We have a number of workarounds to prevent the user from seeing invalid tasks in their suggested edits queue:
- LinkRecommendationFilter: checks to see if there is a database entry associated with the link recommendation task
- ImageRecommendationFilter: checks to see if the image recommendation is not in a cache bin of invalidated image recommendations
- ProtectionFilter: does a DB query to see if the article is protected
- SearchTaskSuggester::filter: does an ElasticSearch query with the page IDs in the task set to validate that the tasks associated with maintenance templates are still valid. (We used to have a TemplateFilter that did this via DB queries, but it had performance issues T267216: Slow load times for Special:Homepage on cswiki.)
These approaches all work, more or less – T317187 seems to be related to the SearchTaskSuggester::filter. Although that is something of a special case with ElasticSearch upgrade, it still highlights some fragility in our implementation. Still, each additional filter adds load time and complexity to the code.
Thinking of potential improvements, here are some ideas:
- ElasticSearch remains the source of truth for which tasks exist, and which articles those tasks are associated with. Let's not change that.
- Instead of caching TaskSets in per-user cache bins, move the cache to database tables
I'm thinking there would be a few database tables:
|ID||article ID||task type ID||dateCreated|
|auto-increment||the page ID, e.g. 123||e.g. "copyedit" or "link-recommendation"||timestamp of when the task was seen when querying ElasticSearch|
|user ID||task ID||dateCreated||filter ID|
|user ID, e.g. 456||ID from growthtasks||timestamp of when the taskset was created||reference to taskset filters used|
|auto-increment||user ID, e.g. 456||JSON encoding of the topic/task type filters, as well as revision ID of MediaWiki:NewcomerTasks.json, used to generate a taskset|
We would populate growthcachetasks when SearchTaskSuggester gets a result set from ElasticSearch. Each article/task-type pair would go into growthcachetasks as individual rows.
When constructing the TaskSet, we would save each item as a row in growthcachetasksets, referencing the IDs from growthcachetasks.
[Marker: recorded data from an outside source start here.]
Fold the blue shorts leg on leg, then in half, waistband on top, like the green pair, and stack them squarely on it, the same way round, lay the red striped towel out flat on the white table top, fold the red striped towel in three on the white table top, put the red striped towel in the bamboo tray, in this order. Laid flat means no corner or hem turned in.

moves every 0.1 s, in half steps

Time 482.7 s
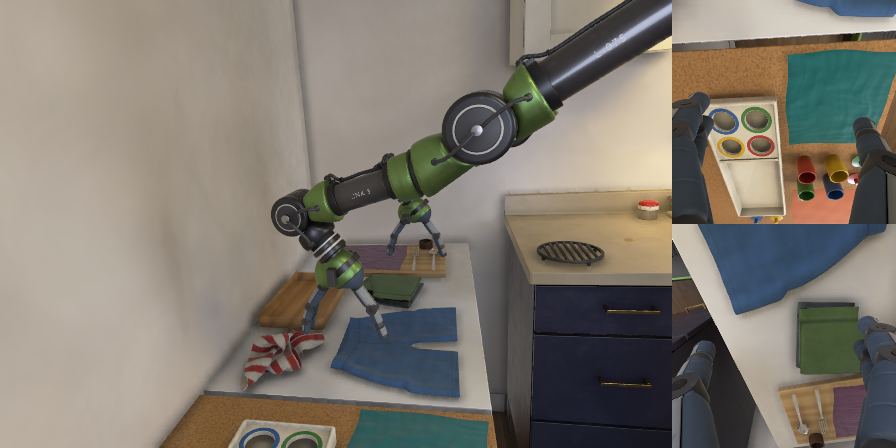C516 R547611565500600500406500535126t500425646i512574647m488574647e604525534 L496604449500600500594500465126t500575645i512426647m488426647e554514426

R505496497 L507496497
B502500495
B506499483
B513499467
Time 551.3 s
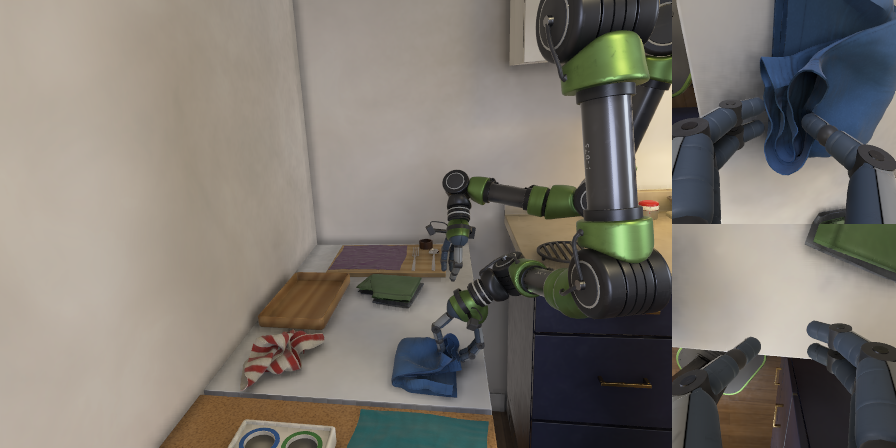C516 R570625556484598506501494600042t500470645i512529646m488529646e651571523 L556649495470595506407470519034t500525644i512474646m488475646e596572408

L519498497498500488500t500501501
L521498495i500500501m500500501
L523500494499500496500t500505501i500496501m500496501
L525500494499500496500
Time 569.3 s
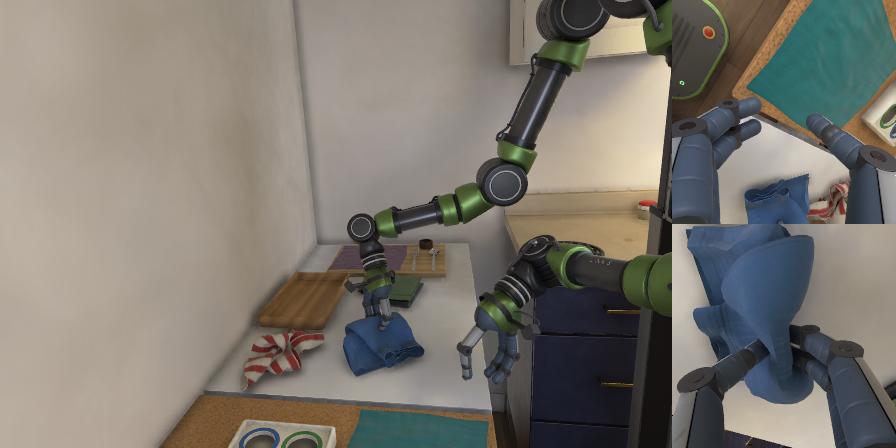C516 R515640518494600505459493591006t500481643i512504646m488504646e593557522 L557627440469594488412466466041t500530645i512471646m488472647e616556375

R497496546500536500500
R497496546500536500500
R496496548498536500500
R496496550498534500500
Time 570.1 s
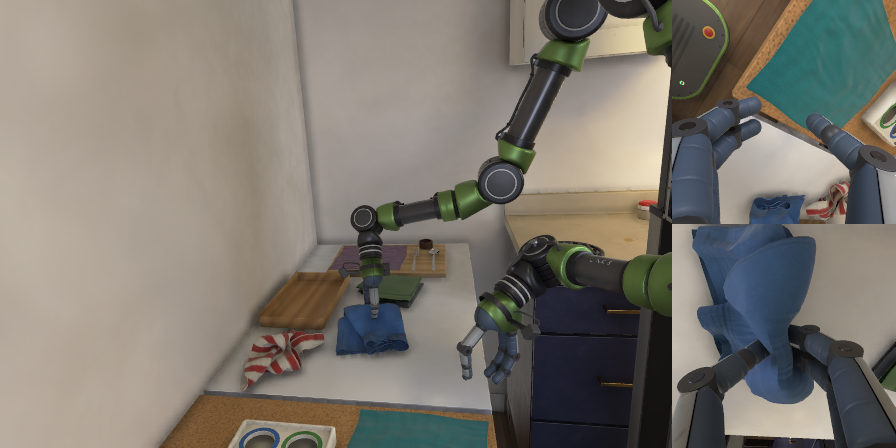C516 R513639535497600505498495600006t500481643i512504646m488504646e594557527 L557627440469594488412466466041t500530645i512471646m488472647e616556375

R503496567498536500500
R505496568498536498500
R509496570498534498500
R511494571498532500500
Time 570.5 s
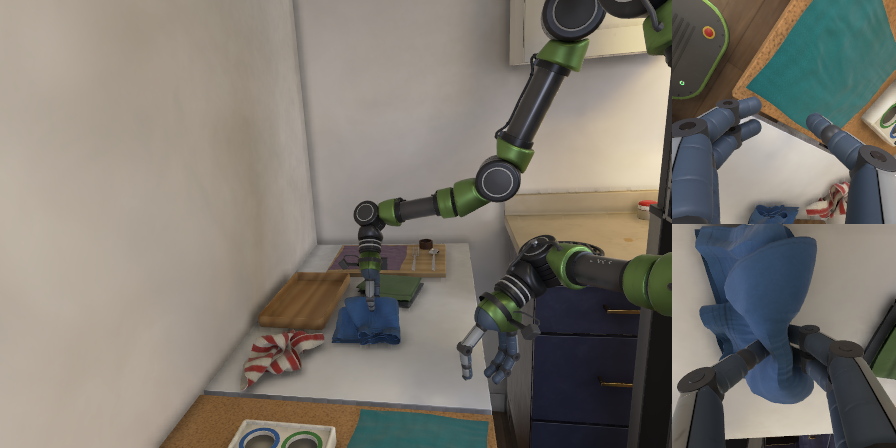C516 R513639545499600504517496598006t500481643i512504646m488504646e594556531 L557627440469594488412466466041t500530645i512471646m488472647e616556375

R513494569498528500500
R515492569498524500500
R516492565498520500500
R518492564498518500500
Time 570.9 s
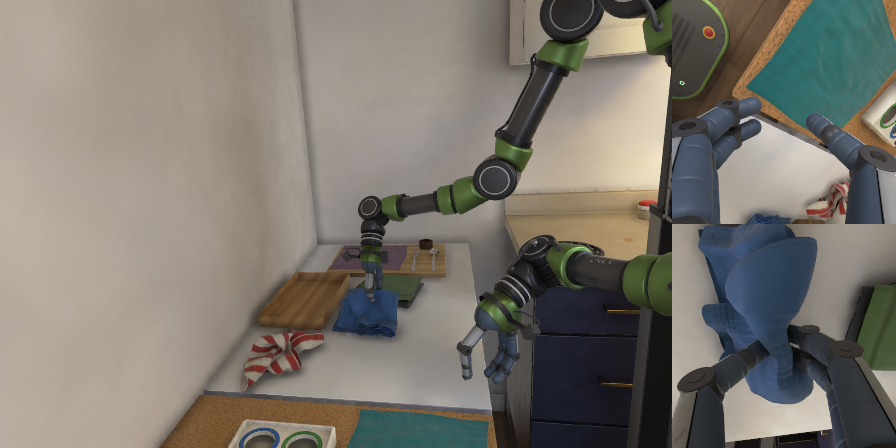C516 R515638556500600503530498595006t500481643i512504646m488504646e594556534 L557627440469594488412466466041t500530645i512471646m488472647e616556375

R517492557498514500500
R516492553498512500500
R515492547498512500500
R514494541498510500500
To fetch a TaskSet for a user, we'd select rows from growthcachetasksets by user ID and join on growthcachetasks.
We could then change a few things in our workflow. For example, when tasks are invalidated because a maintenance template is removed, the article protection status changes, or a link recommendation/image recommendation task is completed, we can update the growthcachetasks table to identify and remove the relevant row, and then update the growthcachetasksets table to remove the invalidated task from tasksets. We could also kick off a job to find a new task to put in the user's taskset to replace what was removed.
We'd then be able to remove LinkRecommendationFilter, ImageRecommendationFilter, ProtectionFilter, and SearchTaskSuggester::filter, because the cache tables would be kept up to date in response to events that invalidate tasks. We could also remove the infrastructure we have for automatically refreshing a user's TaskSet every 6 days.